A Quick Walkthrough Using an Online Tool
Let’s say you’re 32, married, with one child. You open a comparison website. It asks for details like age, city, and number of family members. You fill that in, and within seconds, you see multiple mediclaim policy options.
Now you notice something interesting:
| Feature | Policy 1 | Policy 2 | Policy 3 |
| Sum Insured | ₹5 lakh | ₹10 lakh | ₹10 lakh |
| Cashless Network | 4,200+ | 6,000+ | 5,800+ |
| Maternity Cover | No | Yes | Yes |
| Premium (Yearly) | ₹6,800 | ₹9,500 | ₹10,200 |
At first glance, Policy 1 looks attractive because it’s cheap. But then you realise it doesn’t cover maternity or have as many cashless hospitals. If your family is expanding, that’s a red flag. Policy 2 or 3 might be the better choice long term.

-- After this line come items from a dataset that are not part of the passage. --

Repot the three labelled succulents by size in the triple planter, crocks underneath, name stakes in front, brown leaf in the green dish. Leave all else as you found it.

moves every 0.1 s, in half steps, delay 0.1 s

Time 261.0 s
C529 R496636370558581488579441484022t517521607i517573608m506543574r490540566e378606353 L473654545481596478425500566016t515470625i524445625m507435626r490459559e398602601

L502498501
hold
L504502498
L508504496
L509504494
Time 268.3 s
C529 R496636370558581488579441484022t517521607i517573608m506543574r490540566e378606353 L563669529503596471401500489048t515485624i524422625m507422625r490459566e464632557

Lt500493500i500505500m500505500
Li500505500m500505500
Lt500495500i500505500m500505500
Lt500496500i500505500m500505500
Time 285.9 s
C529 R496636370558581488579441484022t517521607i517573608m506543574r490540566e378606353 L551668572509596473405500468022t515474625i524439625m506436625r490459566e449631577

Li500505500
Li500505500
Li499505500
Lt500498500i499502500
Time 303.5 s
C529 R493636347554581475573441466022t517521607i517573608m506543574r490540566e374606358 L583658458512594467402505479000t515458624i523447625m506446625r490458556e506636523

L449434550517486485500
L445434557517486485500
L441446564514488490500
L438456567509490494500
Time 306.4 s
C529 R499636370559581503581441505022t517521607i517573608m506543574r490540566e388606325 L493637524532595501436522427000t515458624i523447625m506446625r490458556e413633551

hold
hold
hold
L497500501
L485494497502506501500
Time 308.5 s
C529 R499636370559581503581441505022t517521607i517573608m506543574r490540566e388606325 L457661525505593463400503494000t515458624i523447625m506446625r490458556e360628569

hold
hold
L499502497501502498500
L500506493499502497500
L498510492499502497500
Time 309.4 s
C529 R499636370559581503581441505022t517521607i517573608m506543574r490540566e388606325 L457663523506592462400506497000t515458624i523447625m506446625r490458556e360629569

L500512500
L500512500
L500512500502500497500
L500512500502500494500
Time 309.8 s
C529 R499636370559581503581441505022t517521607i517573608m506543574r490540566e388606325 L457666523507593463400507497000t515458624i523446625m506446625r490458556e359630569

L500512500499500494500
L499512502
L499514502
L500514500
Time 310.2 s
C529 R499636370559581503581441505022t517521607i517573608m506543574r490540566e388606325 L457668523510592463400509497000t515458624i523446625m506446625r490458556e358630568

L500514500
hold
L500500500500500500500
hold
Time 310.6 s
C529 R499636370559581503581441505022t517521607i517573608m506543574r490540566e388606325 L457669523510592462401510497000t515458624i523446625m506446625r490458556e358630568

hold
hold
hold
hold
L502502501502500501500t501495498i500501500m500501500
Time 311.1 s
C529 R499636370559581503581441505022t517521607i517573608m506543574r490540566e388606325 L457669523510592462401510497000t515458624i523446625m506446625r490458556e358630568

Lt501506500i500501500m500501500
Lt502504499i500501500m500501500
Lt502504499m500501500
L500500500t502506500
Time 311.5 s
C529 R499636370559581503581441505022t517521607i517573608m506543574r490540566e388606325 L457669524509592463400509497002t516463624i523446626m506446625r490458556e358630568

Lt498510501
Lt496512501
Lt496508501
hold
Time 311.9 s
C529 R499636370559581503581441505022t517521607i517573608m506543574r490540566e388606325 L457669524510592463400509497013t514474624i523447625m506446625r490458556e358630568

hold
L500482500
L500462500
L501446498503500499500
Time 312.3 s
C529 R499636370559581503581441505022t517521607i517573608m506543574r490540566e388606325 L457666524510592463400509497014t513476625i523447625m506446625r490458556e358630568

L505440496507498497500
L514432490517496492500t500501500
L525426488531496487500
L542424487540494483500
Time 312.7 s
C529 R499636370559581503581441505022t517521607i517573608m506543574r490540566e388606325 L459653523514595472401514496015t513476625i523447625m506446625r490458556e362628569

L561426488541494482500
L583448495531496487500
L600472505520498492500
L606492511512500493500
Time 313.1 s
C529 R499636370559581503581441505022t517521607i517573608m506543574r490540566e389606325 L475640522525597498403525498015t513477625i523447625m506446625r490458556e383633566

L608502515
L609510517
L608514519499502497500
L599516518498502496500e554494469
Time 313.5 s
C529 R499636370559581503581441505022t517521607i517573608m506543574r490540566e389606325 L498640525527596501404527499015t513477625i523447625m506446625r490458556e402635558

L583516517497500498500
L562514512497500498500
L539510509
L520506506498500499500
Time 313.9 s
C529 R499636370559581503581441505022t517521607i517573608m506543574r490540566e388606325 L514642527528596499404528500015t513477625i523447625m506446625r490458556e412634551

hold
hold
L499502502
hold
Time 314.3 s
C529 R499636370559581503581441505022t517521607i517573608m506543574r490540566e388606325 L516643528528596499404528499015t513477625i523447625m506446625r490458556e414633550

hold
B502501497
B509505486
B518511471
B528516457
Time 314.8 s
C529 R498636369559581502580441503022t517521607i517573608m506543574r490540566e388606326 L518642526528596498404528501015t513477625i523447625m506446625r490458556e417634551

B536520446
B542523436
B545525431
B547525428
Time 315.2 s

This is precisely why online tools help you to find the best health insurance plans. You’d probably miss these details if you were only talking to one insurance agent.
Don’t Skip the “Exclusions” Section
Most people skim through the benefits and ignore exclusions. Big mistake. Some health insurance plans don’t cover pre-existing diseases for the first 2 – 3 years. Others may exclude specific treatments like cataract surgery or joint replacement.
When you buy health insurance online, every comparison site has an “exclusions” button or tab. Don’t skip it. It may not be exciting to read, but knowing what’s not covered is as important as knowing what is.
Buying Online After Comparison
Once you’ve shortlisted, buying health insurance online has its perks:
● Time saving: Instant policy issuance (no waiting for paperwork).
● Discounts: Some insurers give lower premiums if you buy directly online.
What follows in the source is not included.